Clay Johnson, a former White House Presidential Innovation Fellow, does believe that people are what’s needed to fix Healthcare.gov — but not more people, just new ones. He advocates opening up the source code so independent developers can give suggestions, and then opening up requests for proposals to recruit new talent to fix specific issues.
"It’s like if you take your car to the shop and your car mechanic turns your engine upside down, you don’t pay that same mechanic to fix it."
"It’s like if you take your car to the shop and your car mechanic turns your engine upside down, you don’t pay that same mechanic to fix it," he says. "Adding different people to the mix is the right thing to do. I don’t believe that we ought to reward this kind of gross incompetence with more money and more resources."

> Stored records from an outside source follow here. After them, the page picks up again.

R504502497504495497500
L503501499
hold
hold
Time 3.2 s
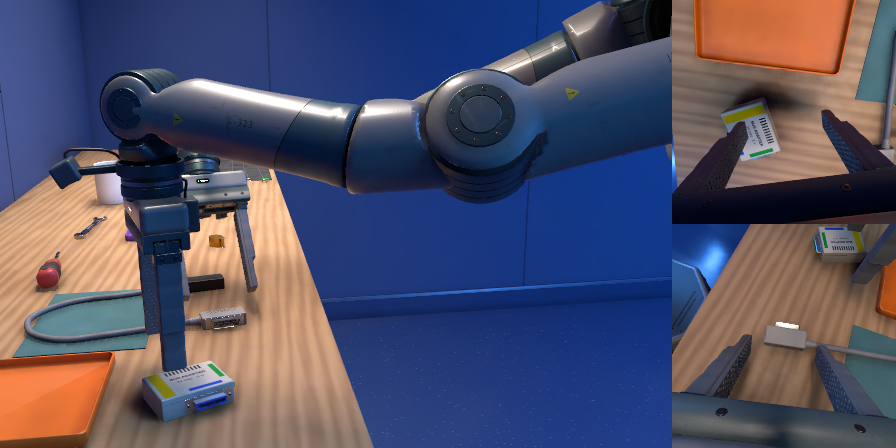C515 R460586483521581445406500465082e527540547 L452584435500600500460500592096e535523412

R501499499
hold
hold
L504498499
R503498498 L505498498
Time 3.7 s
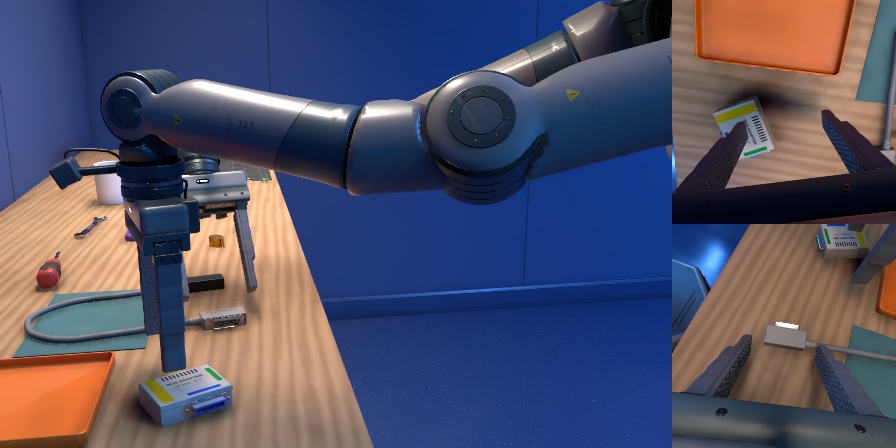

Building the site has taken more than two years and cost more than $350 million, according to some estimates, and Congress is calling for accountability. The effort to assign blame is proceeding nicely: Sebelius will testify before Congress on October 30th, where she will face some tough questions and maybe even a call for her resignation. Fingerpointing won’t help fix the site, however, and it’s not clear whether a tech surge will either. At the most basic level, developers need to identify bugs and then fix them. And that may just take time.